If you write all the flexagon invariants as a system of equations, small deviations around legal states can be written as a linear system. For example, the stiffness of a sheet of paper between (x1,y1) and (x2,y2) provides
(x1 - x2)**2 + (y1 - y2)**2 - L**2 == 0
It can be mitigated to
chi2 = (x1 - x2)**2 + (y1 - y2)**2 - L**2 + other constraints...
The derivatives of chi2 with respect to x1 , x2 , y1 , y2 give linear equations. The system of linear equations is a matrix, and eigenvalue / eigenvector expansion of this matrix gives you linear combinations of parameters x1 , x2 , y1 , y2 that are easy or difficult to bend. Eigenvectors represent a basic set of possible directions, and each corresponding eigenvalue tells you how difficult it is to bend in that direction. Larger eigenvalues are more limited.

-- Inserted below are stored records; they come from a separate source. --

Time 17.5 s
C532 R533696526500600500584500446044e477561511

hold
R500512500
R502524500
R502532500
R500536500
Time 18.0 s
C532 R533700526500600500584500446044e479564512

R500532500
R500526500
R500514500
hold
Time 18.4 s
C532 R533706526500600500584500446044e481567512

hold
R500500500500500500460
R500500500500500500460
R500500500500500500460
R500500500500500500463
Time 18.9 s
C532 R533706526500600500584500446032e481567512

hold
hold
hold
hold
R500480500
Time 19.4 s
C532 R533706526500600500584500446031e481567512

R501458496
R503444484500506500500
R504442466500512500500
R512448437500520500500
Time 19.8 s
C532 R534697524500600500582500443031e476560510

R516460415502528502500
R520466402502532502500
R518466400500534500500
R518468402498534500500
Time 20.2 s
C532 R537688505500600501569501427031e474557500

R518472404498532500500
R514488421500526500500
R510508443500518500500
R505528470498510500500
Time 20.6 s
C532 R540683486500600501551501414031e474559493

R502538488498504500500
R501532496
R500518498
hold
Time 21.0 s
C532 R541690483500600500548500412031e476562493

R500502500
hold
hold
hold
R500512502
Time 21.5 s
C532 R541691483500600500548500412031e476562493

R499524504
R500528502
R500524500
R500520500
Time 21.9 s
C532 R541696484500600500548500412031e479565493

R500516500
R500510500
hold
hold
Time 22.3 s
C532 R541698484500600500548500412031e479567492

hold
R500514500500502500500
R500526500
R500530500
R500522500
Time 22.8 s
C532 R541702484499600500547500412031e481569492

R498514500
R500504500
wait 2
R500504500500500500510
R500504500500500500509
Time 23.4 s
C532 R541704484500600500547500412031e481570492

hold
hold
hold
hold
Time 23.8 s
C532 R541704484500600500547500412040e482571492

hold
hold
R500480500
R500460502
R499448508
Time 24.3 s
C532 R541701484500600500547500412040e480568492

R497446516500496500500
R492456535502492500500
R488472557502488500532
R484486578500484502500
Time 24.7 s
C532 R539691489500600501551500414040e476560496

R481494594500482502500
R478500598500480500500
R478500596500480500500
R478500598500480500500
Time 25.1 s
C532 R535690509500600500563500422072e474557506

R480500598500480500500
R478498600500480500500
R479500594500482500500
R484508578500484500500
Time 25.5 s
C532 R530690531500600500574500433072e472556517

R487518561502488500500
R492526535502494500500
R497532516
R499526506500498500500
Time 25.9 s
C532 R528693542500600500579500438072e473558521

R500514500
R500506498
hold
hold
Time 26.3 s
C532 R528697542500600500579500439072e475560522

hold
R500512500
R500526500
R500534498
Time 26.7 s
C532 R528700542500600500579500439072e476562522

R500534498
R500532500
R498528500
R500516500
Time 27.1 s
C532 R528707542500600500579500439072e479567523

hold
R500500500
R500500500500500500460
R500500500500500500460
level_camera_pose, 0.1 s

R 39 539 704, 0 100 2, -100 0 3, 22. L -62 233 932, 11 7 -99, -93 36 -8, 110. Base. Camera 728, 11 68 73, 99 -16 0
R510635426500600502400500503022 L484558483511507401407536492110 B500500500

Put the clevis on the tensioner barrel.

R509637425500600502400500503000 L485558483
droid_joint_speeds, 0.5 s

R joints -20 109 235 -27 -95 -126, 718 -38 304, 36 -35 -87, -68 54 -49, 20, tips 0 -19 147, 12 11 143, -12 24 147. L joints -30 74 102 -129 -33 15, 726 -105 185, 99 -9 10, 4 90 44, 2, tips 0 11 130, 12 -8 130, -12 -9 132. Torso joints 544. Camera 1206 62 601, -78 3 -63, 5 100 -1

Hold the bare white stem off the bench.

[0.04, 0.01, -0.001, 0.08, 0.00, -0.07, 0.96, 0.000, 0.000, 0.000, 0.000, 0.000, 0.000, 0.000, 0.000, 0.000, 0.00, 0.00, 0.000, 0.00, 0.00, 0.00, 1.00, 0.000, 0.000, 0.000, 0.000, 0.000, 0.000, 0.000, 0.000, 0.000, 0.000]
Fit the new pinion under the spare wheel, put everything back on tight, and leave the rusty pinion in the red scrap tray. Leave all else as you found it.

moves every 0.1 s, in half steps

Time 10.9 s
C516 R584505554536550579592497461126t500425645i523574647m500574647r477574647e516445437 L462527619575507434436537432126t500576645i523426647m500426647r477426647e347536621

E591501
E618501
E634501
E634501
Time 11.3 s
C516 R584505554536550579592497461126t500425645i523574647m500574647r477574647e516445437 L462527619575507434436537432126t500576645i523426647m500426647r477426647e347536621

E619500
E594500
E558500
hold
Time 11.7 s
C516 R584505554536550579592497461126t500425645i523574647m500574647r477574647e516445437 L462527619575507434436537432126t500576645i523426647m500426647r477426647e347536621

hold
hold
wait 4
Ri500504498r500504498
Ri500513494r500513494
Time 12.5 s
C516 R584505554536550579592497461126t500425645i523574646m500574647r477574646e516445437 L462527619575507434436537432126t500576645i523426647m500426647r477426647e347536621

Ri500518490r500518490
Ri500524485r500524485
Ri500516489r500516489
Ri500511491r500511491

The problem with the above is that if there are really valid directions, i.e. chi2 derivative of chi2 with respect to p is 0 (the original restriction is absolutely satisfied), the matrix is singular and cannot be inverted to obtain its own system. If you only want to know what absolutely allowed directions are, you can calculate the zero matrix space instead of your eigensystem. However, I suspect (I never played with phlegan) that the "permitted" directions are associated with a slight bend, in which case chi2 is small but non-zero. Then you will look for small but non-zero eigenvalues. Other degrees of freedom are allowed and uninteresting, such as the translation or rotation of the entire object. To turn it into a pure eigensystem problem (generally empty space), add restrictions to a system with arbitrarily small lambda constants:
chi2 += lambda_x * (x1 + x2)**2/4.0 + lambda_y * (y1 + y2)**2/4.0
You will recognize them in your decision because they will change as you change each lambda. (The example above gives a fine lambda_x for translating to x and lambda_y for translating to y.)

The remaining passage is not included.